¡Eso les pasa por firmar sin leer!

29 de mayo del 2018

Opinión de Daissy Cañón.

Daissy Cañon Hidroituango

El viejo dicho que dice que toda excepción confirma la regla, tiene para algunos una mejor lectura: “La excepción pone a prueba la regla” y por como están las cosas en el país después de los resultados de las elecciones en primera vuelta para elegir presidente y vicepresidente, ésta segunda frase parece estar más cercana a la realidad. La regla, o la infinidad de reglas que cada cuatro años se cumplían en Colombia en esta jornada tuvieron más de una excepción. No ganó el abstencionismo aun cuando no votaron todos los que podían hacerlo, el porcentaje de votantes subió, los caciques no ganaron, tampoco la maquinaria, ni la mermelada, ni se rajaron o se equivocaron todos los encuestadores.

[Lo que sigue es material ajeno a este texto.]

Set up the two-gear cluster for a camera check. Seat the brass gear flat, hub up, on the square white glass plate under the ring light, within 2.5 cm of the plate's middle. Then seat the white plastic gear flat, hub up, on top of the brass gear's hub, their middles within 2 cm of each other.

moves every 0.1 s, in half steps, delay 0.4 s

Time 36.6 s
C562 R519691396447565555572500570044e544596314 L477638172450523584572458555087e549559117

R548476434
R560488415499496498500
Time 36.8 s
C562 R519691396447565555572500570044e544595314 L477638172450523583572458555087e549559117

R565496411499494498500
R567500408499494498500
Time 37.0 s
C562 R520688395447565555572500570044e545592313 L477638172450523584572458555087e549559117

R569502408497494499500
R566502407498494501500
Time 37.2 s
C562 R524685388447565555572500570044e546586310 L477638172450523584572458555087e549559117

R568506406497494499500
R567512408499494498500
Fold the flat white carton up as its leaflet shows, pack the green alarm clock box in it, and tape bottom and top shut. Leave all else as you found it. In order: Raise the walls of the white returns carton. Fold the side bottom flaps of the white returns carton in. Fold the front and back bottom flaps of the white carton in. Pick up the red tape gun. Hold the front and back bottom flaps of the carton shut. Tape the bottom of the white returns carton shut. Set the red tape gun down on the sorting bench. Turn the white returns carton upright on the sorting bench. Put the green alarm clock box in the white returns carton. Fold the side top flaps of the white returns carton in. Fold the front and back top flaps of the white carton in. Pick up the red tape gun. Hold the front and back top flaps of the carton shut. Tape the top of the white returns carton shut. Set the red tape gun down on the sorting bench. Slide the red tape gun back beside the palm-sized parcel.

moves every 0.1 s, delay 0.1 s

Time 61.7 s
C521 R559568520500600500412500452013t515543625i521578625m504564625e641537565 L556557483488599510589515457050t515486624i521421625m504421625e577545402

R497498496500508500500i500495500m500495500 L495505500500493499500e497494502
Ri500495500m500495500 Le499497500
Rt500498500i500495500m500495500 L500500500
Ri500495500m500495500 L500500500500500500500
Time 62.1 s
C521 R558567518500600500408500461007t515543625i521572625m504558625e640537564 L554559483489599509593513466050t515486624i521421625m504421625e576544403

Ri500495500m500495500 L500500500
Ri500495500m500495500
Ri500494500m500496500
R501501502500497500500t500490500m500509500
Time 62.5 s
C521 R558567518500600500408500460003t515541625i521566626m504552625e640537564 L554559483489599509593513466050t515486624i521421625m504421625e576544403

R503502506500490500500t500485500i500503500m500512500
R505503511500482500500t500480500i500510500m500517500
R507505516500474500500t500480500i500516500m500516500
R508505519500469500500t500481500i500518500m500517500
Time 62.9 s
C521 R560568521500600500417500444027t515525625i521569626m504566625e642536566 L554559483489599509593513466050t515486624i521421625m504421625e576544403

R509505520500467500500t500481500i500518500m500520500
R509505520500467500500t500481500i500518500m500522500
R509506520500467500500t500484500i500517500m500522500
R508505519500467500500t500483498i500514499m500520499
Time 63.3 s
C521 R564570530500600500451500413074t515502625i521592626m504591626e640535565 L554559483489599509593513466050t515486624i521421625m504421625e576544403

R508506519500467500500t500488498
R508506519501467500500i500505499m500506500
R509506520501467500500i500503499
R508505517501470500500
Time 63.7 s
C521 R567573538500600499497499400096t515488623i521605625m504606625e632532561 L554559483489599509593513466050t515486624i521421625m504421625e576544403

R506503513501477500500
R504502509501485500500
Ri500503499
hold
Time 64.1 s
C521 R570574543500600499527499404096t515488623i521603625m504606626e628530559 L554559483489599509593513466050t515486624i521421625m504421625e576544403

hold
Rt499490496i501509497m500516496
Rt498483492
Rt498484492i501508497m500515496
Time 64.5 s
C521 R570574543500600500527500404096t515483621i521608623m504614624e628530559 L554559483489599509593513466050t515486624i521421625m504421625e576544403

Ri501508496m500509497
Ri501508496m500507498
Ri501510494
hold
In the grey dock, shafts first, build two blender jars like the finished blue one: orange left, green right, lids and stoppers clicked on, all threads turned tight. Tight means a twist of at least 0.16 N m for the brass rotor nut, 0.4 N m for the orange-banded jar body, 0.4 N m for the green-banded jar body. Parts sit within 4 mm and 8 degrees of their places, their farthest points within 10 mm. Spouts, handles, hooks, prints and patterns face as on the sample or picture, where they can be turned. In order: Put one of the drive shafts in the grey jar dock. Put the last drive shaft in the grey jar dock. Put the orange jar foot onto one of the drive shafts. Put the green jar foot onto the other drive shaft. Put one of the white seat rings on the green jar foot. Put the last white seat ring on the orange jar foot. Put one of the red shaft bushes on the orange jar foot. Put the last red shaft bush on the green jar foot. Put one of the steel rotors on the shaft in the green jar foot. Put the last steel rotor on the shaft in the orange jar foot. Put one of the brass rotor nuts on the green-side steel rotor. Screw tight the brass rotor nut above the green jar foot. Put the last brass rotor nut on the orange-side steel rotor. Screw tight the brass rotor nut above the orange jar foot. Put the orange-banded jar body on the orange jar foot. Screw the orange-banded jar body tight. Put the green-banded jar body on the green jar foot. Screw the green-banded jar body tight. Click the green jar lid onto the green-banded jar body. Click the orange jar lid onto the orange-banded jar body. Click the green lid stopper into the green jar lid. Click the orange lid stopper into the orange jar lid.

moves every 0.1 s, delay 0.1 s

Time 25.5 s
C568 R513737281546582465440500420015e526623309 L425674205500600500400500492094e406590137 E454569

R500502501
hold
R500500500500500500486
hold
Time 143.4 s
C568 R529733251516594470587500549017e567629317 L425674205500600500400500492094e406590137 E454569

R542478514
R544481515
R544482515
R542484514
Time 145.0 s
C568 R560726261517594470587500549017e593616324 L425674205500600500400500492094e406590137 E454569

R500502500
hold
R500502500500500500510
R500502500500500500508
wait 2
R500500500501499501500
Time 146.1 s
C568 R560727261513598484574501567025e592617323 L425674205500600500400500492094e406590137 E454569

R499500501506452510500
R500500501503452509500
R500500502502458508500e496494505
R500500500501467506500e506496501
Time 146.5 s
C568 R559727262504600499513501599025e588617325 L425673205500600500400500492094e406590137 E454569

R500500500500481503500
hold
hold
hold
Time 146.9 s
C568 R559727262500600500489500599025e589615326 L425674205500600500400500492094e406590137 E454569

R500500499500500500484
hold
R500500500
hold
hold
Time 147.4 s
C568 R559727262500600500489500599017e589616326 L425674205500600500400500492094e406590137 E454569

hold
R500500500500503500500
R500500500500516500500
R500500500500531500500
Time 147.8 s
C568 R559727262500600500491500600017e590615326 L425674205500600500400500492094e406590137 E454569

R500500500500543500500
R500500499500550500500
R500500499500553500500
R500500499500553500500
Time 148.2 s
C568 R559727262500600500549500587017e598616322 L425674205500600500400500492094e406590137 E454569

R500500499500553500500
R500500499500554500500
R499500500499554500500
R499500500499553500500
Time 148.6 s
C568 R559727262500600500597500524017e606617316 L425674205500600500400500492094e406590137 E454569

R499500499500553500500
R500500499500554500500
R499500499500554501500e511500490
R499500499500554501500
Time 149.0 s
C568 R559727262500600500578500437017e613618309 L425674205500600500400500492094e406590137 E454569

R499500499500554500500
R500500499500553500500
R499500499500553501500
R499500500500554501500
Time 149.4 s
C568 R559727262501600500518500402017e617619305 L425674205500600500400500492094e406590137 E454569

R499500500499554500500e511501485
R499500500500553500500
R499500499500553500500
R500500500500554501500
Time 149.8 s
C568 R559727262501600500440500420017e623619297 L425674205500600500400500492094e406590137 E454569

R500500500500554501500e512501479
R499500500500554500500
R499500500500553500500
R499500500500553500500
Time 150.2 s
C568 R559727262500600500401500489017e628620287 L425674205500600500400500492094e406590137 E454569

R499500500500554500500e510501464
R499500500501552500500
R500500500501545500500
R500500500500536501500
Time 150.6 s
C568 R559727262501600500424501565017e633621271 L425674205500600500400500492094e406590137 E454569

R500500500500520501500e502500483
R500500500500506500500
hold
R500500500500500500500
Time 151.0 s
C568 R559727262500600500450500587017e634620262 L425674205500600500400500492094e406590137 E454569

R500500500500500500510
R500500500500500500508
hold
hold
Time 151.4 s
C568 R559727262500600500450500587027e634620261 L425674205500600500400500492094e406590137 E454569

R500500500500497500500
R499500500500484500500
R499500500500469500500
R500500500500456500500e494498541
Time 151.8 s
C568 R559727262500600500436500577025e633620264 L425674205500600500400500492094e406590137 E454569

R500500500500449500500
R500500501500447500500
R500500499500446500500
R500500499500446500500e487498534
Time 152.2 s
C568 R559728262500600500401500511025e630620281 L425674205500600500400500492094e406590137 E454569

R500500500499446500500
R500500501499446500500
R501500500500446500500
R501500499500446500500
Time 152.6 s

Hay que tener posturas realistas sobre lo que viene, el pasado si no se limpia puede regresar de la peor forma. Hablar de política se ha vuelto el tema más recurrente y aburrido, además de que saca lo peor de muchas personas cuando otros no comparten sus preferencias sobre un determinado candidato. Cuando no logran convencer a sus interlocutores de que elijan al suyo, se tornan hostiles y descalificadores e incluso insultantes. Hoy cuando las opciones para la Presidencia de la República enfrenta a dos posiciones radicalmente opuestas, como no ocurría desde hace muchas décadas, el país está abocado a que los enfrentamientos esta vez nos hagan revivir los viejos enfrentamientos en los pueblos de Colombia donde los de un partido no vivían en el mismo vecindario y los territorios se dividían claramente, al punto de que unos y otros no acudían en el mismo horario a oír misa o cambiaban de acerca cuando un contradictor político caminaba por la misma senda.

En un pueblo de Caldas y posiblemente en muchos otros, el odio entre godos y cachiporros, como se llamaban entre sí despectivamente, los llevó a construir dos iglesias y dos parques principales, para que los enemigos nunca se encontraran. A pesar de los aplausos por la jornada del domingo 27 de mayo, hay hechos que hacen prever que el odio entre los dos extremos está tomando fuerza.

Esta vez fueron muchos los hechos que nos hacen pensar que algo está cambiando y que, si no se sigue por el camino de derrotar a la vieja política, la mala regla electoral de siempre habrá ganado la prueba y la excepción saldrá derrotada. Las motivaciones para escoger entre los cinco candidatos no fueron tampoco las que las reglas dictaban, esta vez muchos fueron a las urnas por miedo a que terminemos como Venezuela, o porque les gusta el jefe político de un candidato, o porque le llegó el turno a un joven, o porque ya no quieren más a los viejos partidos liberal y conservador o porque es el turno del que más le promete a los pobres o porque un tercero los convenció con un discurso sin confrontaciones y que se constituyó en la mayor sorpresa por la cantidad de votos que sacó o por muchas razones más que al parecer nada tienen que ver con los programas de los aspirantes, porque es de suponer que de los millones de votantes muy pocos los habrán leído o siquiera sepan en que se diferencian unos de otros.

Por lo que se oye decir, con la infinidad de debates que hubo, se sintieron muy bien informados para decidir quién será el mejor presidente, pero con seguridad no pasarían un examen sobre la propuestas en temas como reformas tributarias, qué le reformarían a los acuerdos de paz, o si no le reformarían nada, la extradición, si harán o no reformas a la ley 100, si es que saben de qué se trata esa ley, e infinidad de temas más. Incluso no sabrían con certeza como se llaman los movimientos políticos que representan o peor aún quienes los acompañaron en el tarjetón como candidatos a la Vicepresidencia.

Un voto por un candidato del que no se conoce de forma concreta cuales son sus propuestas y si gana cómo nos benefician como ciudadanos o como país, es como firmar un acta de compromiso, una escritura, un contrato o cualquier otro documento vital para la vida sin leerlo. Ahí sí que cabe la manida frase, más manida incluso que con la que arrancó esta columna: ¡Eso le pasa por no leer lo que firma!